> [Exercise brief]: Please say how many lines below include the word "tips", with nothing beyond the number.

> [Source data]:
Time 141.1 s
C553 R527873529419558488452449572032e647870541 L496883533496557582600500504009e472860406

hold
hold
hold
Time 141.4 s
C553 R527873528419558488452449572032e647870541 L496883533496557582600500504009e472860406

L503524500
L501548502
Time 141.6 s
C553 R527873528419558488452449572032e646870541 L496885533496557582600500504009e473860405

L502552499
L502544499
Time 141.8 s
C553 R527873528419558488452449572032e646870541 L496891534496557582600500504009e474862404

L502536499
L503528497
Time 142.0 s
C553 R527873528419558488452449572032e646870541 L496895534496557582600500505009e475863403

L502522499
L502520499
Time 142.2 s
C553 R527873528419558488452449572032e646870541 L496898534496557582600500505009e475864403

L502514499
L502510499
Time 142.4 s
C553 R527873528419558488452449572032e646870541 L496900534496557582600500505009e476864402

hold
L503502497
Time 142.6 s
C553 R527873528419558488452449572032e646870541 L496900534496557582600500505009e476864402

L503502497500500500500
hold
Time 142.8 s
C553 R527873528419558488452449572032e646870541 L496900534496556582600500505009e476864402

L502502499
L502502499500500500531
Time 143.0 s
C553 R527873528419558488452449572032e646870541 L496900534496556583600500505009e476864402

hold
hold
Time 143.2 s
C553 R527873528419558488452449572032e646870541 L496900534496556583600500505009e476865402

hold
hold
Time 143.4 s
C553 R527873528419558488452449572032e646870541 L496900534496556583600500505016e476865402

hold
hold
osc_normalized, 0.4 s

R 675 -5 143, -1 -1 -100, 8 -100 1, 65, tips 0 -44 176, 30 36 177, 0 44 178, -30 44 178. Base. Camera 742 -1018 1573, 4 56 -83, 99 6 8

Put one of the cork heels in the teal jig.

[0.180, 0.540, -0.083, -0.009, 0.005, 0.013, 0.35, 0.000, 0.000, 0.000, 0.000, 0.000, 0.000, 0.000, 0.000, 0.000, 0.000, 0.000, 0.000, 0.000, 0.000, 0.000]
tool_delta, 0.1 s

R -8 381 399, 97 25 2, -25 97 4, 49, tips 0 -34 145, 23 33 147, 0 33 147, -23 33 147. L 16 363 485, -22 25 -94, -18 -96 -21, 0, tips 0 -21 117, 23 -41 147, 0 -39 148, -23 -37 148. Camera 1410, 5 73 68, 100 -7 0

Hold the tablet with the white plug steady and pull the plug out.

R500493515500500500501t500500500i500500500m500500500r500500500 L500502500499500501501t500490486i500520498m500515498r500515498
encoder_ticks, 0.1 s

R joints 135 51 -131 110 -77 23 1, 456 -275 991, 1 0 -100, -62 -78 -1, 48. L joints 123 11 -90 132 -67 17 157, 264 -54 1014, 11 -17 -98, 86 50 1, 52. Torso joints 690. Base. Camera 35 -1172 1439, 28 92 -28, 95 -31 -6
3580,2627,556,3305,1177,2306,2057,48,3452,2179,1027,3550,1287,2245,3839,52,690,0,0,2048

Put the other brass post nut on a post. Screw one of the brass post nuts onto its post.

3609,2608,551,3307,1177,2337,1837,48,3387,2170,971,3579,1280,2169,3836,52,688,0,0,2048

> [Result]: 2